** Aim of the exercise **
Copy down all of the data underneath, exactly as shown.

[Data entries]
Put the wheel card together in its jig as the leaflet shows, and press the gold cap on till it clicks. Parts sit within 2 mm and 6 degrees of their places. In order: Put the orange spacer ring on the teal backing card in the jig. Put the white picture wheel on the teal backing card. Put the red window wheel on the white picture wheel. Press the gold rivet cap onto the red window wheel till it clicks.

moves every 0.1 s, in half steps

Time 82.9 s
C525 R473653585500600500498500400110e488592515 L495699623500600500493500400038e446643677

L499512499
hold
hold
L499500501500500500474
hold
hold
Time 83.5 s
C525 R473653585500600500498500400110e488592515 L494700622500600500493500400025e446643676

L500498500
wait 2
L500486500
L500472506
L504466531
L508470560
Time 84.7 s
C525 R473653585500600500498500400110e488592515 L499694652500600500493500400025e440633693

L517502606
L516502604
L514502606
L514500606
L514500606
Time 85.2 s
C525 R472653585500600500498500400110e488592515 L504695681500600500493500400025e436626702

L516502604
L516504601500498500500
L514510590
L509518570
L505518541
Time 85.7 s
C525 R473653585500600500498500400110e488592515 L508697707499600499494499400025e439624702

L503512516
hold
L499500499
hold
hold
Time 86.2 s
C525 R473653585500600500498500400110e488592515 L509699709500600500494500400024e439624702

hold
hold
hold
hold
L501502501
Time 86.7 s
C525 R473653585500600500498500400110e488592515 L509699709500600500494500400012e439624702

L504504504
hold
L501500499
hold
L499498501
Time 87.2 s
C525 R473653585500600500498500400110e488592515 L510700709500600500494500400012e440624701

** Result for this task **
Put the wheel card together in its jig as the leaflet shows, and press the gold cap on till it clicks. Parts sit within 2 mm and 6 degrees of their places. In order: Put the orange spacer ring on the teal backing card in the jig. Put the white picture wheel on the teal backing card. Put the red window wheel on the white picture wheel. Press the gold rivet cap onto the red window wheel till it clicks.

moves every 0.1 s, in half steps

Time 82.9 s
C525 R473653585500600500498500400110e488592515 L495699623500600500493500400038e446643677

L499512499
hold
hold
L499500501500500500474
hold
hold
Time 83.5 s
C525 R473653585500600500498500400110e488592515 L494700622500600500493500400025e446643676

L500498500
wait 2
L500486500
L500472506
L504466531
L508470560
Time 84.7 s
C525 R473653585500600500498500400110e488592515 L499694652500600500493500400025e440633693

L517502606
L516502604
L514502606
L514500606
L514500606
Time 85.2 s
C525 R472653585500600500498500400110e488592515 L504695681500600500493500400025e436626702

L516502604
L516504601500498500500
L514510590
L509518570
L505518541
Time 85.7 s
C525 R473653585500600500498500400110e488592515 L508697707499600499494499400025e439624702

L503512516
hold
L499500499
hold
hold
Time 86.2 s
C525 R473653585500600500498500400110e488592515 L509699709500600500494500400024e439624702

hold
hold
hold
hold
L501502501
Time 86.7 s
C525 R473653585500600500498500400110e488592515 L509699709500600500494500400012e439624702

L504504504
hold
L501500499
hold
L499498501
Time 87.2 s
C525 R473653585500600500498500400110e488592515 L510700709500600500494500400012e440624701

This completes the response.